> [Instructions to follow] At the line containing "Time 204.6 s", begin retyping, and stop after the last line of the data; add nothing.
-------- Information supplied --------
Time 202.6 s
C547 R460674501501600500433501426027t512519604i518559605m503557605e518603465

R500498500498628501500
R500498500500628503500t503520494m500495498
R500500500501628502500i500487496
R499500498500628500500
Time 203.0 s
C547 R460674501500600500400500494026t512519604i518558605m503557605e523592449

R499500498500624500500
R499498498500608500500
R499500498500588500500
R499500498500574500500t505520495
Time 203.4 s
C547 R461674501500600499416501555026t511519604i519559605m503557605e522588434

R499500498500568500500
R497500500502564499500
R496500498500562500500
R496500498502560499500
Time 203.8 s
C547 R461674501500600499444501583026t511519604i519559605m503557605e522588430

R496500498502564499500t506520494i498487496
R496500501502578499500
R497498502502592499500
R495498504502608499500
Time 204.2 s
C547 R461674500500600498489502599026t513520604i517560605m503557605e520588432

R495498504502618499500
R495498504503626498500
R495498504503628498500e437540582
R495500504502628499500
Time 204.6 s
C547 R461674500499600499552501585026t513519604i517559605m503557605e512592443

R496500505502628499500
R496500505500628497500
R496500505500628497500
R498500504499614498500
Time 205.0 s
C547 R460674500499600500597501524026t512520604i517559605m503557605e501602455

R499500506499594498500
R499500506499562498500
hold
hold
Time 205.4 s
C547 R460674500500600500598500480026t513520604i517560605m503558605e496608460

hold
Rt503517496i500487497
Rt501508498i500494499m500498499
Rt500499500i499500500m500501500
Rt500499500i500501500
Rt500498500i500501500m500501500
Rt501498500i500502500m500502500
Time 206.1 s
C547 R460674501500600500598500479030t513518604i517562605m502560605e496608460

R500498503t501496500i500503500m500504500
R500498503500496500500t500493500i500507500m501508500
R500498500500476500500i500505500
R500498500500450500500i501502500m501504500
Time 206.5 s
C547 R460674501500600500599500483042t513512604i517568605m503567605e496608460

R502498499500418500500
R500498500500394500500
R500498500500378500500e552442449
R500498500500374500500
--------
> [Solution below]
Time 204.6 s
C547 R461674500499600499552501585026t513519604i517559605m503557605e512592443

R496500505502628499500
R496500505500628497500
R496500505500628497500
R498500504499614498500
Time 205.0 s
C547 R460674500499600500597501524026t512520604i517559605m503557605e501602455

R499500506499594498500
R499500506499562498500
hold
hold
Time 205.4 s
C547 R460674500500600500598500480026t513520604i517560605m503558605e496608460

hold
Rt503517496i500487497
Rt501508498i500494499m500498499
Rt500499500i499500500m500501500
Rt500499500i500501500
Rt500498500i500501500m500501500
Rt501498500i500502500m500502500
Time 206.1 s
C547 R460674501500600500598500479030t513518604i517562605m502560605e496608460

R500498503t501496500i500503500m500504500
R500498503500496500500t500493500i500507500m501508500
R500498500500476500500i500505500
R500498500500450500500i501502500m501504500
Time 206.5 s
C547 R460674501500600500599500483042t513512604i517568605m503567605e496608460

R502498499500418500500
R500498500500394500500
R500498500500378500500e552442449
R500498500500374500500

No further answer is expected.